Otago Boys High School (OBHS) coach Brent Matehaere has helped turn the school from a nursery ground for All Blacks to one of the best basketball schools in the country.
The former Otago Nugget is in his 11th year teaching at the school and loves basketball.
He played for the Nuggets during the early 1990s, when the franchise use to regularly attract large crowds.
He draws on the same enthusiasm he harnessed during his playing days to inspire his pupils.
Success has not been immediate, but in the last couple of years OBHS has built a reputation as a feared basketball opponent.
The senior side finished fifth at the national secondary school championships in 2008, improving one place from the previous year.

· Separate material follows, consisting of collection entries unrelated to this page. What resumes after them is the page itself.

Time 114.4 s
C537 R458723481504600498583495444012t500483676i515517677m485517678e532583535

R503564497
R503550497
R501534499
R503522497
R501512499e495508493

Perhaps more impressively, though, is the list of athletes who have emerged from the programme and gone on to make national squads.

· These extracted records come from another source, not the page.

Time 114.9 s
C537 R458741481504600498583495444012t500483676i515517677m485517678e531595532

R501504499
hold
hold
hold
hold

Junior Tall Blacks Morgan Nathan, Sam King and Tom Rowe played for the school last year, and Hayden Miller made the New Zealand under-18 side.

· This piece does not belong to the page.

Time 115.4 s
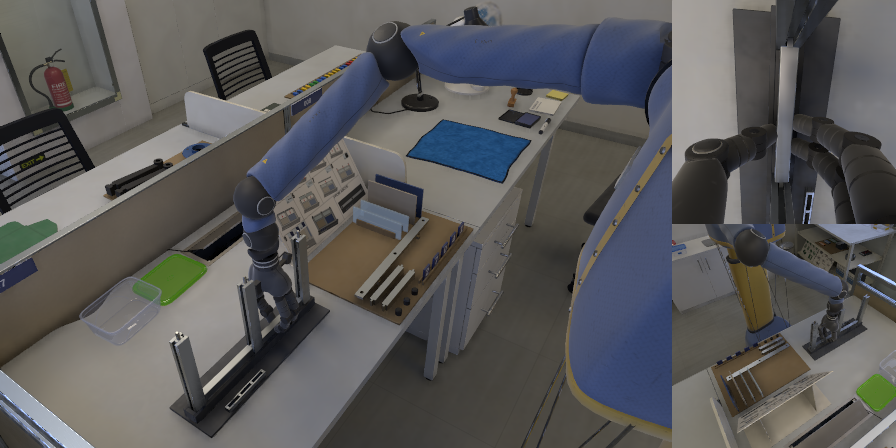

From this year's squad Chris Hood is in the under-18 side.
And there have been others like Luke Aston, who missed selection for national teams but has been picked up by the Breakers development squad, and outstanding guard Paratene McLeod, who Matehaere rates as one of the best players to have come through the programme in recent years.
"I guess we had a good bunch of athletes to start with," Matehaere said.
"But, really, it is time.
"If you put time into the kids they tend to respond.
"We've always been relatively strong but it has only been in the last couple of years that we've been doing well nationally."
The school has been blessed with some tall, athletic boys but most of them tended to gravitate towards rugby.
But the rugby paddock has been a fertile hunting ground for Matehaere.
"[Morgan Nathan] started in athletics and rugby and I converted him, and Tom Rowe started out as a rugby player."
Rowe played for the Nuggets in the National Basketball League (NBL) programme last year but with the franchise no longer in the NBL, and no guarantee it will re-enter the league in 2010, concerns have been raised there will be no pathways for promising players.
Matehaere believes there will still be plenty of opportunities for region's best players, but probably be outside Otago.
He was disappointed Basketball Otago decided against fielding a team in the 2009 NBL and linked up with others such as Nuggets assistant coach Gavin Briggs and former Nuggets coach Todd Marshall, in a last ditch attempt to save the franchise.